J Trevor Robinson
The Mummy Of Monte Cristo
ABOUT THE AUTHOR
From Chapter 1 – Arrival in Marseille…
Morrel hobbled across the deck on his wooden leg, grateful that the harbour was calm. He had lost the leg twelve years earlier, during the darkest period of Europe’s history: the Dead Plague.
Beginning in late 1787 in Eastern Europe, a mysterious event set in motion a terrible perversion of nature. The source of it was a tightly-guarded secret, but something spread across the continent which turned men, women, and children into walking corpses, hungry for human flesh. People called the creatures many names: undead, revenants, ghouls, zombies. Whatever the label, the Plague spread like fire and raged for seventeen years. One bite from an undead transmitted the infection; if the victim could avoid being devoured completely, they were doomed to become a zombie themselves.
Morrel had just avoided that fate in 1803, when a zombie concealed itself in the shadows beneath his front porch. Cold hands had clamped onto his ankle, and the zombie’s teeth passed through his boot to tear off a chunk of the flesh and tendons beneath. Morrel had only just been able to put a bullet through the zombie’s head when he fell. The quick action of his neighbour, a doctor, resulted in his losing the leg beneath the knee soon enough to prevent total infection.
He found Edmond supervising the crew from the upper deck. The crew responded as well to him as they ever had to Captain LeClere, and he handled the responsibility well. Morrel had seen many young men in their first command position turn to arrogance, but Edmond gave his orders respectfully. LeClere seemed to have taught him well. Morrel beckoned for Edmond to follow him to the captain’s office and waited for Edmond to close the door.
“M. Danglars tells me that there was an unscheduled stop,” Morrel said. “Can you explain it, please?”
“Of course, but it is a delicate matter,” Edmond said, standing at attention. “I wasn’t certain whether to log it before talking to you first. It has to do with Captain LeClere.”
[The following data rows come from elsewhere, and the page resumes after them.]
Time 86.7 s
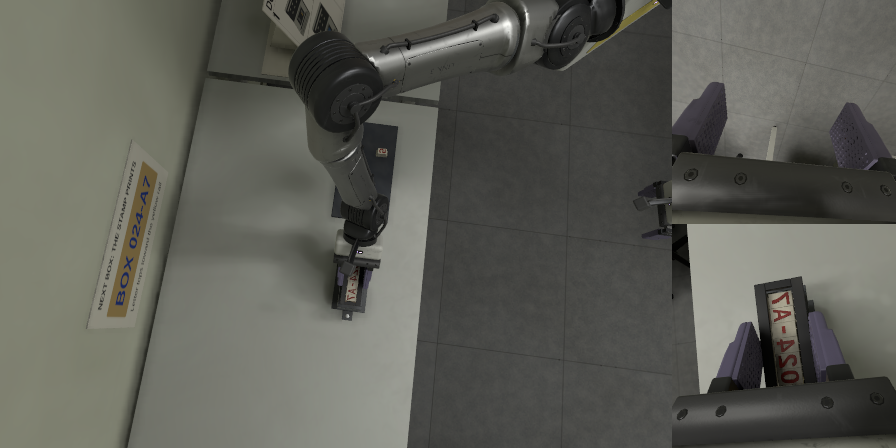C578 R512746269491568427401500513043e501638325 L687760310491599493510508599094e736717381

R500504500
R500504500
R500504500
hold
“LeClere ordered the detour?” Morrel asked.
“In a way, sir. When he was dying on his bed, he sent everyone else away. His last request was that we deliver a letter to Marshal Bertrand at the island of Elba,” Edmond said. “The crew were allowed to come ashore as far as the beach, and I was taken to see the marshal alone.”
Morrel stroked his chin, surprised by the young man’s words. Omitting the visit from the logbook was prudent; Elba was the prison of Napoleon Bonaparte.
When the Dead Plague reached France in the summer of 1788, King Louis XVI and his court showed little concern for the commoners and instead focused on protecting themselves. The people revolted against this indifference in 1789 and overthrew the monarchy in a grand Revolution. Napoleon, a Corsican commander in the French army, organized his troops to subdue the worst of the undead uprising within France and earned the country’s adoration. The revolutionary government made him first a general and later their highest rank of First Consul.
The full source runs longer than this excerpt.